Apologizing in the suttas

Hello everyone,

I have been thinking about Right speech and apologizing.
Now, in every cultural setting I’m aware of, great emphasis is placed on apologizing in social interactions. We say sorry in all kinds of instances: If we bump into somebody accidentally, if we said something wrong/offensive/hurtful. If we can’t make it on time etc.

I think we all have been in situations where somebody said „I’m sorry“ but didn’t really mean it - it was just a hollow phrase. But when spoken in an earnest, heartfelt way, it can be a cathartic moment for the speaker and a relief or a nod of acknowledgement for the receiver. It can be something like a fresh start for both. What I really like about the phrasing in some suttas (e.g. in MN 61 where the Buddha gives advice to Rahula) is how speaking can affect both – the speaker and the interlocutor.

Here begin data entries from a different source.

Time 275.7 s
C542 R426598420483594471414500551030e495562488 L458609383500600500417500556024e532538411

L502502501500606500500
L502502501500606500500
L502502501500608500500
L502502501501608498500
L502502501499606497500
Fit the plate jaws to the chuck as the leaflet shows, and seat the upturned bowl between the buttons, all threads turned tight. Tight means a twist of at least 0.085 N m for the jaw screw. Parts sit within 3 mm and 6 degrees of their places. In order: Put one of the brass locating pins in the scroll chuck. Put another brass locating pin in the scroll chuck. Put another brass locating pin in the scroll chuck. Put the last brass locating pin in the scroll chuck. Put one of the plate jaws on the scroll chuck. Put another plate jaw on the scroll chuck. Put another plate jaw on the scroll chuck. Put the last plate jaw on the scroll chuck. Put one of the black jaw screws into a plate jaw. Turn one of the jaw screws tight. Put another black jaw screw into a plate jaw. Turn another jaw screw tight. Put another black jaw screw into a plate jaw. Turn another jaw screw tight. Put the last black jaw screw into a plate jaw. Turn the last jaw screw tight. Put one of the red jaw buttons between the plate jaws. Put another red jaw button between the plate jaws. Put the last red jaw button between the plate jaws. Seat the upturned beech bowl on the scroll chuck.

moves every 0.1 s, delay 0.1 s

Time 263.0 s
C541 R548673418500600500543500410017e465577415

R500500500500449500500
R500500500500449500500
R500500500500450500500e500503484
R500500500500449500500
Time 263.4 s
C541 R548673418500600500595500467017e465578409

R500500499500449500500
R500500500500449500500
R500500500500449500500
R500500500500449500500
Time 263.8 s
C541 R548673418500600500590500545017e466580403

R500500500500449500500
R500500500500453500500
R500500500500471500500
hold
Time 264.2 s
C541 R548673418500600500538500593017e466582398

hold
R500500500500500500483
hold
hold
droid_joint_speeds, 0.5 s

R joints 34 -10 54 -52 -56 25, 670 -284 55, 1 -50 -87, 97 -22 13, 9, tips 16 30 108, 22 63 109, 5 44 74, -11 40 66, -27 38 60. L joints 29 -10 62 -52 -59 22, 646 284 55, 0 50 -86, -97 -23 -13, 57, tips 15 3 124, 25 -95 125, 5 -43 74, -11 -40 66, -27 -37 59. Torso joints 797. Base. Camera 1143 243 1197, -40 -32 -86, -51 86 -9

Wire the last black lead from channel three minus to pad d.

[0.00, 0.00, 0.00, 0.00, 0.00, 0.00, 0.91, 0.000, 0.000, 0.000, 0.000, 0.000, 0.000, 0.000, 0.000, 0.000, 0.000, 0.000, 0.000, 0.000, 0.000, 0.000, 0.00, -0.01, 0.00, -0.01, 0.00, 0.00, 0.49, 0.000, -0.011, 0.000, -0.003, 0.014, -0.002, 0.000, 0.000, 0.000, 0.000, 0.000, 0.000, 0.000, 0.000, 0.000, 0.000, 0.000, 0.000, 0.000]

‘Does this act of speech that I want to do lead to hurting myself, hurting others, or hurting both?

(Ven. Sujato’s translation)

Now, I noticed that in the suttas there is not much apologizing taking place (or I haven’t read the relevant suttas and this post clearly demonstrates my ignorance)

I couldn’t even think of having read a Pali word for apologizing, so I checked the dictionary and found one:

caus. khamāpeti to pacify, to ask one’s pardon, to apologize (the one you’re saying sorry to would be in the accusative)

I’m interested in other people’s opinions why there is not much about the act of apologizing in the suttas. Is it because of the prescriptive nature? Is it because to acknowldge a mistake is a rather ‚private‘ business? Something you confess to yourself but not necessarily to another person? E.g. in AN 10.176 (and in other suttas) – the focus is clearly on abstaining from acting/speaking in a way that is harmful or non-factual.

There is an entry in Reading Faithfully for „asking forgiveness“ listing some suttas. In AN 9.11 it is (somewhat) equated with ‚cleaning up after yourself‘. In AN 3.91 it’s about „recognizing and dealing with it properly“ which I assume equals to ‚confessing‘ (at least in this sutta).

But the question remains: What if the act of speech has done some damage? Wouldn’t the logic as stated above, i.e. the reciprocal nature of an act of speech call for dealing with or explaining how to go about apologizing in more detail given that Right speech is a path factor?

What are your thoughts on this?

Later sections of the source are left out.